0

I ran simple linear regression models, however my model could not meet all the assumptions (e.g., the normality of the residuals, the homogeneity of the variance). I know that both are quite important to be meet if I want to run the simple linear regression model. I tried different kinds of transformations (e.g., square, log10, BoxCox, so on), but none of them were successful. So, by searching/reading some literatures, I decided to focus on resolving the heteroscedasticity in the linear model with Robust Standard Errors.
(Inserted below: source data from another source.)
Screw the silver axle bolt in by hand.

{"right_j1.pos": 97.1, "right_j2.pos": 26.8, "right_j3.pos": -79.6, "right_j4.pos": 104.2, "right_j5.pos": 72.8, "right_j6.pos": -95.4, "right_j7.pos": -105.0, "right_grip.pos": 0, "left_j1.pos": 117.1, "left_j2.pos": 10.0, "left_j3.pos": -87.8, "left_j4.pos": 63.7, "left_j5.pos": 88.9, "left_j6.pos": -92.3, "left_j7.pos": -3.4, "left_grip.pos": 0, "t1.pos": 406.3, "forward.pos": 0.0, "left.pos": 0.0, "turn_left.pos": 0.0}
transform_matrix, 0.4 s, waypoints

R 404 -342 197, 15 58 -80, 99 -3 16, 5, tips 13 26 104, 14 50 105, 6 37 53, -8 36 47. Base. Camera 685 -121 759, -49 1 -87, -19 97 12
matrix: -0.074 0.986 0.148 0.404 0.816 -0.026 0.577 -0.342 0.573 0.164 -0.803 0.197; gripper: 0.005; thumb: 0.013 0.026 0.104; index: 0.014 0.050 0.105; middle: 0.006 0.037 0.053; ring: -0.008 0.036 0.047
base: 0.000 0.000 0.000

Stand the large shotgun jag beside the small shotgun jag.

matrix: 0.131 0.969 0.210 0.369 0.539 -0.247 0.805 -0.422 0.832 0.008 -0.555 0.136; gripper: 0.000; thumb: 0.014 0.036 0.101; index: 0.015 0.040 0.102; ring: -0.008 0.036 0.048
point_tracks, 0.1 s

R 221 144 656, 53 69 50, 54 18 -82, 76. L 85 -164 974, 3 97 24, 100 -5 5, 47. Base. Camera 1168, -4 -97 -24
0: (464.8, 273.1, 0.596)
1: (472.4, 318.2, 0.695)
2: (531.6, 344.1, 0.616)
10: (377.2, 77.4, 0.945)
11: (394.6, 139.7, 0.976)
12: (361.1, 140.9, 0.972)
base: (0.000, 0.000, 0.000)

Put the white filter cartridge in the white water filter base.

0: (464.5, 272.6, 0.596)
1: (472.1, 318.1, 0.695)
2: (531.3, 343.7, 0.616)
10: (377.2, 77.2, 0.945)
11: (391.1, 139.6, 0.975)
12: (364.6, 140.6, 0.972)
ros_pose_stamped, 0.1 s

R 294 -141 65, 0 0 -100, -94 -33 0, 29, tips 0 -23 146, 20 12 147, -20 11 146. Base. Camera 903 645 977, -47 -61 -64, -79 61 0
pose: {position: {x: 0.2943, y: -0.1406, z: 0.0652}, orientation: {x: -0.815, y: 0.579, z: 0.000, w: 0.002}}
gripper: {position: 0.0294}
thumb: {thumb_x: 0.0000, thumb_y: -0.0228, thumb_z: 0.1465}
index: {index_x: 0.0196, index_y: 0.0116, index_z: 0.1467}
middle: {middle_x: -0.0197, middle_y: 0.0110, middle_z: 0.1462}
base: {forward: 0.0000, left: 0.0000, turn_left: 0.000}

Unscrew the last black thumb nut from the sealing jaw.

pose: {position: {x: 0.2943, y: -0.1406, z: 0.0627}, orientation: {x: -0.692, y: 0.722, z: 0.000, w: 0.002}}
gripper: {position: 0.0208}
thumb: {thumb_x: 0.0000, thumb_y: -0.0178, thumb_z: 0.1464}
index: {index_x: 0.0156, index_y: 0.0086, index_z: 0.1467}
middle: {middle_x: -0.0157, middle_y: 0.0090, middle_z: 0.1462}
My question is that: After resolving the heteroscedasticity, is that ok for me to use the estimate, se, and CI from my model without paying any attentions on the normality. Thank you in advance!

Anh
  • 101
  • Welcome to Cross Validated! How are you determining that you fail to meet these assumptions? Plots? Formal testing? – Dave Aug 10 '22 at 19:42
  • Hi @Dave. Yes, so far I am using the package performance with the function check_normality, and check_heteroscedasticity instead of using qqplot so on. – Anh Aug 10 '22 at 19:47
  • I don’t know that package. Is it doing hypothesis testing? – Dave Aug 10 '22 at 19:52
  • Yes, as far as I checked, check_normlity is the same like shapiro_test... – Anh Aug 10 '22 at 19:54
  • According to the ref: check_normality() calls stats::shapiro.test and checks the standardized residuals (or Studentized residuals for mixed models) for normal distribution. Note that this formal test almost always yields significant results for the distribution of residuals and visual inspection (e.g. Q-Q plots) are preferable. – Anh Aug 10 '22 at 19:55
  • 2
    Normality testing is essentially useless, and ditto for formal testing of variance differences for about the same reason: you all-but-know the variances are at least a little bit different. – Dave Aug 10 '22 at 19:59
  • @Dave thanks Dave. – Anh Aug 10 '22 at 21:12
  • If your residuals are not normally distributed, it simply means that the linear model is too simplistic, or that other variables are influencing your data. What are your data and what kind of relationship do you expect between them? – Koen Van de Moortel Aug 12 '22 at 14:19
  • Welcome to Cross Validated! This claim is false. A relationship can be totally linear without having a normal error term. For instance, use a Laplace error term. – Dave Aug 12 '22 at 14:33
  • Well, maybe I ought to say: "it's an indication that the linear model might be unappropriate". Any pattern that can be seen in the residuals and which doesn't look random, is an indication that something is wrong with the model. – Koen Van de Moortel Aug 12 '22 at 14:55
  • @Koen You seem to equate "non-Normality" with "doesn't look random," but that's incorrect. – whuber Aug 12 '22 at 15:24

0 Answers0